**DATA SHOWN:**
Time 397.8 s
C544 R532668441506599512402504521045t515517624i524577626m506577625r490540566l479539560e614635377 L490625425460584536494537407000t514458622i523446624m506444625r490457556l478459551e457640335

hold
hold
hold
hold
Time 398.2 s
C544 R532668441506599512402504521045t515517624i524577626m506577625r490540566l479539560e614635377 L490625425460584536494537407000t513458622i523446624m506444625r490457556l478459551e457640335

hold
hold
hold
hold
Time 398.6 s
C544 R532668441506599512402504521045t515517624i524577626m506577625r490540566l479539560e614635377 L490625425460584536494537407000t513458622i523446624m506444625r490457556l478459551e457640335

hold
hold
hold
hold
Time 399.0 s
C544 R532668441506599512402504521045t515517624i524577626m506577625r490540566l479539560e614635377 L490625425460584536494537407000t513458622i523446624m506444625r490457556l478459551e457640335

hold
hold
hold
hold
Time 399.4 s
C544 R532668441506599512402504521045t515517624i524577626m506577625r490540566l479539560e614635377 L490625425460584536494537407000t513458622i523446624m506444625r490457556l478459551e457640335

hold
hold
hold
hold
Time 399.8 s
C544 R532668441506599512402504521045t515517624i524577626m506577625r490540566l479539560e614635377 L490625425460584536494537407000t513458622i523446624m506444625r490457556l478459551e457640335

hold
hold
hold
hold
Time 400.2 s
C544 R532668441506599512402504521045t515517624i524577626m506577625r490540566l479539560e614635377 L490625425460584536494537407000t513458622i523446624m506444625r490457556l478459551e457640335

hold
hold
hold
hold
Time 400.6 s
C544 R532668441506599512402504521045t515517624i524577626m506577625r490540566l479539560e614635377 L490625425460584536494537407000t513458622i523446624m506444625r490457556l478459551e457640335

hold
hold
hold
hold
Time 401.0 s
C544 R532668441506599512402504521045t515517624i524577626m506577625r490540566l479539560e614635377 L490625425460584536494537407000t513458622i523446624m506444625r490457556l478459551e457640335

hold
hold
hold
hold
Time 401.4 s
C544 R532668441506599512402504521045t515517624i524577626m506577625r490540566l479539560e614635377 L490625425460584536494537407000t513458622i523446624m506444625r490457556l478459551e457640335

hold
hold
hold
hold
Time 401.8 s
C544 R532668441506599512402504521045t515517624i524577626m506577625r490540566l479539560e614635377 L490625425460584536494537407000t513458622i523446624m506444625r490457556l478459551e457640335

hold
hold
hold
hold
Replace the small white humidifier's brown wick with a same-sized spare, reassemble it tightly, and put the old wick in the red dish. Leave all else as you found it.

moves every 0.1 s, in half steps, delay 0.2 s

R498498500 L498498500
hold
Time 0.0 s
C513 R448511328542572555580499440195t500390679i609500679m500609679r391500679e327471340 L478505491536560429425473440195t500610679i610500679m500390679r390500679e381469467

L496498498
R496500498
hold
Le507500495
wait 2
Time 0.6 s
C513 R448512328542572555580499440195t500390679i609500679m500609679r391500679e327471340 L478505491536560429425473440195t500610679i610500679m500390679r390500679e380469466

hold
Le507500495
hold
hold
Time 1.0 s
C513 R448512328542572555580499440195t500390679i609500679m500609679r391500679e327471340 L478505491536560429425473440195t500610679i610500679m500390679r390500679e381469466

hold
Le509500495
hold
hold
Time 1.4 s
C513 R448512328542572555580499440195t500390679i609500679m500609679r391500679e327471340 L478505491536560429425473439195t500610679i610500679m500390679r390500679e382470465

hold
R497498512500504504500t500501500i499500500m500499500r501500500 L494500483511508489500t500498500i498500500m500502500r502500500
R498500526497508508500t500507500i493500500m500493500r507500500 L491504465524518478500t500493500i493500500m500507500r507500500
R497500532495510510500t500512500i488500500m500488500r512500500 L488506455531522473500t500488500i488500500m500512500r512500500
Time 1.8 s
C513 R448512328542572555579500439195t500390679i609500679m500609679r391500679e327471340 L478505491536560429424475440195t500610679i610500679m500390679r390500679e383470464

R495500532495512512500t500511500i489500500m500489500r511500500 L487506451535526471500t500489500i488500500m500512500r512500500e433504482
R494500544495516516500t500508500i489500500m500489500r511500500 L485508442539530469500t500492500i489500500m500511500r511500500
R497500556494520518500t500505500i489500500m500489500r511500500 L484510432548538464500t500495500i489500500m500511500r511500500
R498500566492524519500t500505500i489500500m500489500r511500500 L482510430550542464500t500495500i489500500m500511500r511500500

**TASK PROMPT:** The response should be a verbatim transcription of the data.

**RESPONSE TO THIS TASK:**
Time 397.8 s
C544 R532668441506599512402504521045t515517624i524577626m506577625r490540566l479539560e614635377 L490625425460584536494537407000t514458622i523446624m506444625r490457556l478459551e457640335

hold
hold
hold
hold
Time 398.2 s
C544 R532668441506599512402504521045t515517624i524577626m506577625r490540566l479539560e614635377 L490625425460584536494537407000t513458622i523446624m506444625r490457556l478459551e457640335

hold
hold
hold
hold
Time 398.6 s
C544 R532668441506599512402504521045t515517624i524577626m506577625r490540566l479539560e614635377 L490625425460584536494537407000t513458622i523446624m506444625r490457556l478459551e457640335

hold
hold
hold
hold
Time 399.0 s
C544 R532668441506599512402504521045t515517624i524577626m506577625r490540566l479539560e614635377 L490625425460584536494537407000t513458622i523446624m506444625r490457556l478459551e457640335

hold
hold
hold
hold
Time 399.4 s
C544 R532668441506599512402504521045t515517624i524577626m506577625r490540566l479539560e614635377 L490625425460584536494537407000t513458622i523446624m506444625r490457556l478459551e457640335

hold
hold
hold
hold
Time 399.8 s
C544 R532668441506599512402504521045t515517624i524577626m506577625r490540566l479539560e614635377 L490625425460584536494537407000t513458622i523446624m506444625r490457556l478459551e457640335

hold
hold
hold
hold
Time 400.2 s
C544 R532668441506599512402504521045t515517624i524577626m506577625r490540566l479539560e614635377 L490625425460584536494537407000t513458622i523446624m506444625r490457556l478459551e457640335

hold
hold
hold
hold
Time 400.6 s
C544 R532668441506599512402504521045t515517624i524577626m506577625r490540566l479539560e614635377 L490625425460584536494537407000t513458622i523446624m506444625r490457556l478459551e457640335

hold
hold
hold
hold
Time 401.0 s
C544 R532668441506599512402504521045t515517624i524577626m506577625r490540566l479539560e614635377 L490625425460584536494537407000t513458622i523446624m506444625r490457556l478459551e457640335

hold
hold
hold
hold
Time 401.4 s
C544 R532668441506599512402504521045t515517624i524577626m506577625r490540566l479539560e614635377 L490625425460584536494537407000t513458622i523446624m506444625r490457556l478459551e457640335

hold
hold
hold
hold
Time 401.8 s
C544 R532668441506599512402504521045t515517624i524577626m506577625r490540566l479539560e614635377 L490625425460584536494537407000t513458622i523446624m506444625r490457556l478459551e457640335

hold
hold
hold
hold
Replace the small white humidifier's brown wick with a same-sized spare, reassemble it tightly, and put the old wick in the red dish. Leave all else as you found it.

moves every 0.1 s, in half steps, delay 0.2 s

R498498500 L498498500
hold
Time 0.0 s
C513 R448511328542572555580499440195t500390679i609500679m500609679r391500679e327471340 L478505491536560429425473440195t500610679i610500679m500390679r390500679e381469467

L496498498
R496500498
hold
Le507500495
wait 2
Time 0.6 s
C513 R448512328542572555580499440195t500390679i609500679m500609679r391500679e327471340 L478505491536560429425473440195t500610679i610500679m500390679r390500679e380469466

hold
Le507500495
hold
hold
Time 1.0 s
C513 R448512328542572555580499440195t500390679i609500679m500609679r391500679e327471340 L478505491536560429425473440195t500610679i610500679m500390679r390500679e381469466

hold
Le509500495
hold
hold
Time 1.4 s
C513 R448512328542572555580499440195t500390679i609500679m500609679r391500679e327471340 L478505491536560429425473439195t500610679i610500679m500390679r390500679e382470465

hold
R497498512500504504500t500501500i499500500m500499500r501500500 L494500483511508489500t500498500i498500500m500502500r502500500
R498500526497508508500t500507500i493500500m500493500r507500500 L491504465524518478500t500493500i493500500m500507500r507500500
R497500532495510510500t500512500i488500500m500488500r512500500 L488506455531522473500t500488500i488500500m500512500r512500500
Time 1.8 s
C513 R448512328542572555579500439195t500390679i609500679m500609679r391500679e327471340 L478505491536560429424475440195t500610679i610500679m500390679r390500679e383470464

R495500532495512512500t500511500i489500500m500489500r511500500 L487506451535526471500t500489500i488500500m500512500r512500500e433504482
R494500544495516516500t500508500i489500500m500489500r511500500 L485508442539530469500t500492500i489500500m500511500r511500500
R497500556494520518500t500505500i489500500m500489500r511500500 L484510432548538464500t500495500i489500500m500511500r511500500
R498500566492524519500t500505500i489500500m500489500r511500500 L482510430550542464500t500495500i489500500m500511500r511500500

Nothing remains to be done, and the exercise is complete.